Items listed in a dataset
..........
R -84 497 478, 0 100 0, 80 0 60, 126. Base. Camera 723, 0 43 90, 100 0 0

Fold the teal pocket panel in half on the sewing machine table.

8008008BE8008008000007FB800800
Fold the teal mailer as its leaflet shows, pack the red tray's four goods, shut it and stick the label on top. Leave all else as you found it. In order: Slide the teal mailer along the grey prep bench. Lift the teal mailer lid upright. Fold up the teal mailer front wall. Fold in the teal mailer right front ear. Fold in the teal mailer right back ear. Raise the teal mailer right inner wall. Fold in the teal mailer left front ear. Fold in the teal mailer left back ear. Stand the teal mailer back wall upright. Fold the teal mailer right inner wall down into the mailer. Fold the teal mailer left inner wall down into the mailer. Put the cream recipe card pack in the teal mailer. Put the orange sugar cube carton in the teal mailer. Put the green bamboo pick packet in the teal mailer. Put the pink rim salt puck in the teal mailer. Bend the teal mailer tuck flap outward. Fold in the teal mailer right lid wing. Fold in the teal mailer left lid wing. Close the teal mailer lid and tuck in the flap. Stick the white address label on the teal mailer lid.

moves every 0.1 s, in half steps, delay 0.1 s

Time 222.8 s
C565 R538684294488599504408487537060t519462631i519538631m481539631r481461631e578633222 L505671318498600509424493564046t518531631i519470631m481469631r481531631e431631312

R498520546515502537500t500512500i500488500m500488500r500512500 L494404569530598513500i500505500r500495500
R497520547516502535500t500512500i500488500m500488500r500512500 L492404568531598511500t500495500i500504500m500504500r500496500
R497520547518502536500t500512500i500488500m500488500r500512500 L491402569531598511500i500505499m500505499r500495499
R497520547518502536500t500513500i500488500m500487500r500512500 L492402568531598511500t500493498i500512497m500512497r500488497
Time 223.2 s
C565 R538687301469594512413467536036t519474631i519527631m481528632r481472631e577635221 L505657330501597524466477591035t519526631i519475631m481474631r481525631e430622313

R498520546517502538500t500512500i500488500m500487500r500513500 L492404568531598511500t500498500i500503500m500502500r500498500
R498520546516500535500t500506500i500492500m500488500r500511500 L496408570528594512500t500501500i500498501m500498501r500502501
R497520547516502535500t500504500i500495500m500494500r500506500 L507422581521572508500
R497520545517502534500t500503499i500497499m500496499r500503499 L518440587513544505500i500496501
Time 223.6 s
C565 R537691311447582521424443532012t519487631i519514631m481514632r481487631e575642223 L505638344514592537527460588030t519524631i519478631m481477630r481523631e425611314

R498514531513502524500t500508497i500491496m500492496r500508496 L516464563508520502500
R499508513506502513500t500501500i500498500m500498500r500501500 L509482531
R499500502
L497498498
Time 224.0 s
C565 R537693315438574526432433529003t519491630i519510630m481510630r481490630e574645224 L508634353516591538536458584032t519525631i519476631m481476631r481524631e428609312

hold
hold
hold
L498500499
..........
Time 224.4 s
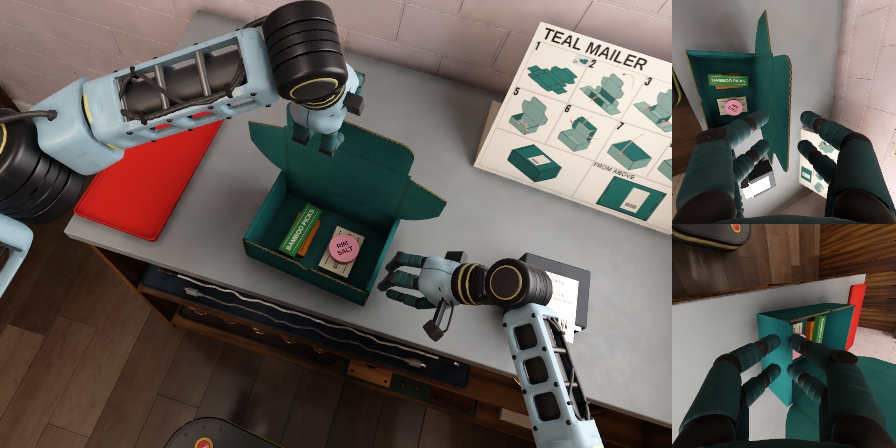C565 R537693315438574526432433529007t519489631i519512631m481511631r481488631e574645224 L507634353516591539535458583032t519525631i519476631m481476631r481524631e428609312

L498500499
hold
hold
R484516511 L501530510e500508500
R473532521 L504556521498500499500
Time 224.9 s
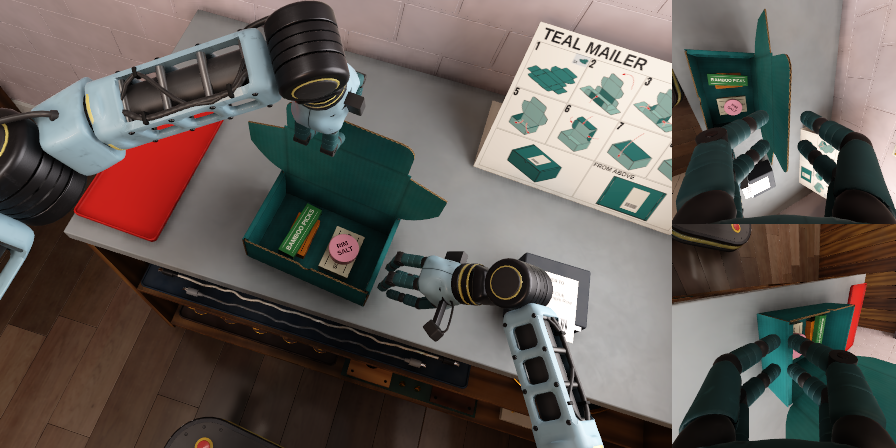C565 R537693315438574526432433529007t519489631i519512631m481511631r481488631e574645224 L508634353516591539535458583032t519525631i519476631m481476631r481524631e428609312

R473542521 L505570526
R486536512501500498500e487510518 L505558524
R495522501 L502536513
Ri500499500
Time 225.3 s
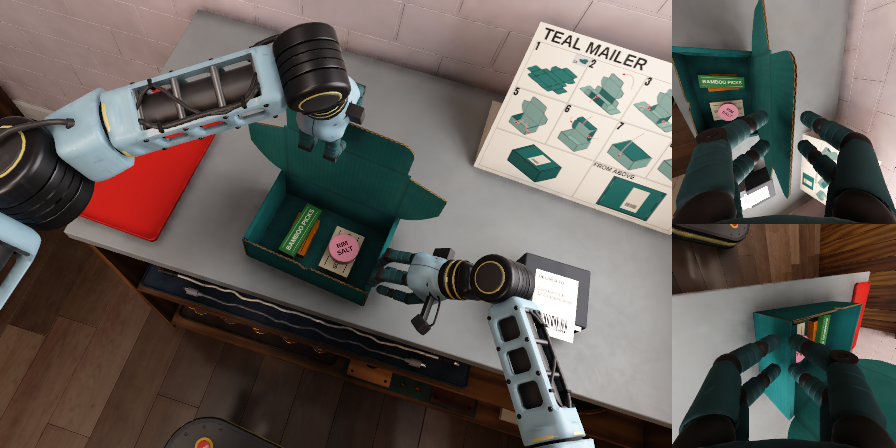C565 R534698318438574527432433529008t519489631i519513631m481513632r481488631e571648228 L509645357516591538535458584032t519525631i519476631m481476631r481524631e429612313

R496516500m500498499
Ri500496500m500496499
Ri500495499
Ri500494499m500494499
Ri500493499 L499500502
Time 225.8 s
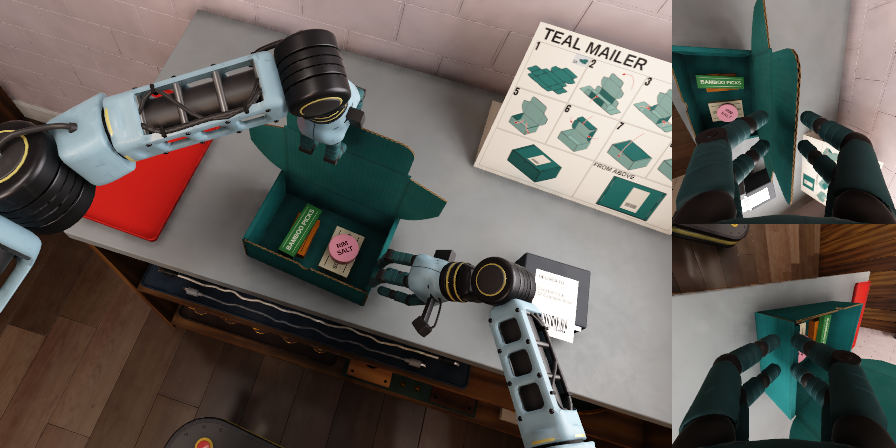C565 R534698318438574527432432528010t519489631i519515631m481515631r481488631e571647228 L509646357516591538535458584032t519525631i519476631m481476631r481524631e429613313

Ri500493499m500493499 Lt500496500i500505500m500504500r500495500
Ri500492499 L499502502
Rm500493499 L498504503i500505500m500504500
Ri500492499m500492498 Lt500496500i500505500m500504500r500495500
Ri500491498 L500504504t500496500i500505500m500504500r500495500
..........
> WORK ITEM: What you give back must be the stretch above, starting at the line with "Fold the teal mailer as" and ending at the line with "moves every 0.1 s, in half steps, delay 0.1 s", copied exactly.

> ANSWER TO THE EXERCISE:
Fold the teal mailer as its leaflet shows, pack the red tray's four goods, shut it and stick the label on top. Leave all else as you found it. In order: Slide the teal mailer along the grey prep bench. Lift the teal mailer lid upright. Fold up the teal mailer front wall. Fold in the teal mailer right front ear. Fold in the teal mailer right back ear. Raise the teal mailer right inner wall. Fold in the teal mailer left front ear. Fold in the teal mailer left back ear. Stand the teal mailer back wall upright. Fold the teal mailer right inner wall down into the mailer. Fold the teal mailer left inner wall down into the mailer. Put the cream recipe card pack in the teal mailer. Put the orange sugar cube carton in the teal mailer. Put the green bamboo pick packet in the teal mailer. Put the pink rim salt puck in the teal mailer. Bend the teal mailer tuck flap outward. Fold in the teal mailer right lid wing. Fold in the teal mailer left lid wing. Close the teal mailer lid and tuck in the flap. Stick the white address label on the teal mailer lid.

moves every 0.1 s, in half steps, delay 0.1 s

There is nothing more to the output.